Orang lain dari Skotlandia dan wilayah lain dapat berkontribusi dari sudut pandang mereka tentang, “Oke, apa yang penting? Bagaimana saya melacak perjalanan pria kulit hitam dari Louisville {Kentucky] ini yang awalnya diidentifikasi sebagai Cassius Clay, lalu belajar bahwa itu disebut nama budak, dan kemudian memutuskan untuk membuang nama itu dan menganut agama yang sama sekali baru?” Saya pikir dengan orang-orang yang terlibat dan dengan minat saya pada subjek ini, dan secara pribadi terhubung dengan transformasi seperti itu, saya pikir kami melakukan pekerjaan yang baik dalam menyeimbangkannya dua.
Menurut Anda, apa kesalahpahaman terbesar tentang Ali selama jangka waktu tersebut?
Muhammad: Bahwa dia selalu memiliki kepribadian yang besar.
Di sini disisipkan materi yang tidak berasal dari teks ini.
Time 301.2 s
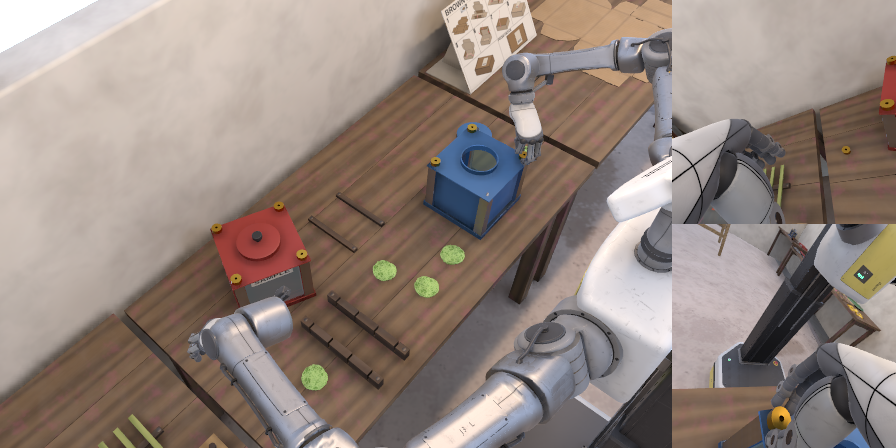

Saya pikir itu adalah kesalahpahaman, dan mungkin juga reduktif untuk berpikir bahwa dia selalu memiliki kepribadian yang besar. Untuk bagian pertama, Anda bisa melihat di film ketika dia diwawancarai di Olimpiade 1960, dia pendiam dan rendah hati saat berbicara kepada jurnalis. Dan Anda bisa melihat di akhir film, seperti yang kita ketahui, dia menceritakan kepada para jurnalis apa yang dia katakan, seperti, “Ini saya, bla, bla, bla. Anda akan menerimanya atau tidak.” Itu adalah sebuah pergeseran. Dia tidak selalu seperti itu.
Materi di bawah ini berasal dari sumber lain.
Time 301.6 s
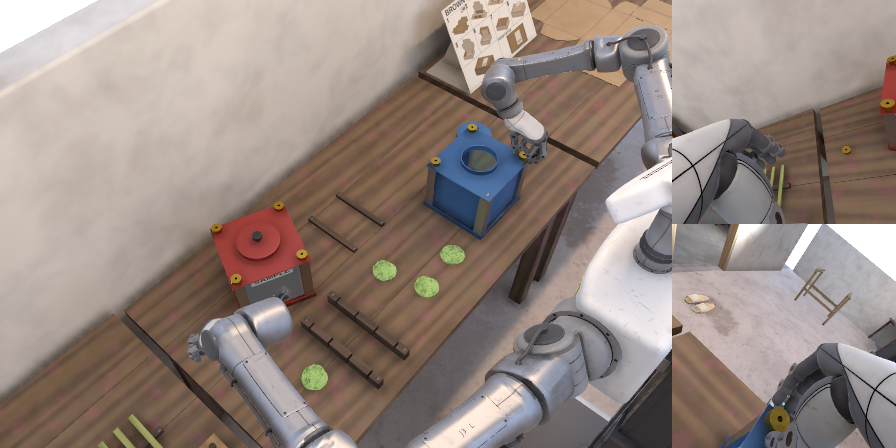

Hal lainnya adalah arak-arakannya di dunia lain. Kami mendokumentasikannya di London saat ia melawan Henry Cooper, dan ia masuk ke dalam ring dengan mahkota besar di kepalanya dan jubah. Kemampuannya untuk menarik penonton ke sisi fantastis dari kompetisi langsung ini begitu besar sehingga terkadang orang salah mengira bahwa itulah 99% dari dirinya.
Tapi dari apa yang dibagikan kepada saya di depan kamera, melalui orang-orang yang mengenalnya dan yang memberi kami wawancara, dia memiliki sisi intelektual yang sangat mendalam yang haus akan pengetahuan dan pengolahan serta perhitungan bagaimana bertindak terbaik. Bagaimana menggunakan kekuasaannya sebagai figur publik dengan cara yang sesuai untuknya dan sesuai dengan orang-orang yang dicintainya dan komunitasnya. Itu sangat menarik.
Anda tepat sasaran di sana. Ali brilian. Ini adalah pria brilian yang kebetulan juga seorang petinju luar biasa, dan film dokumenter ini benar-benar menyentuh hati.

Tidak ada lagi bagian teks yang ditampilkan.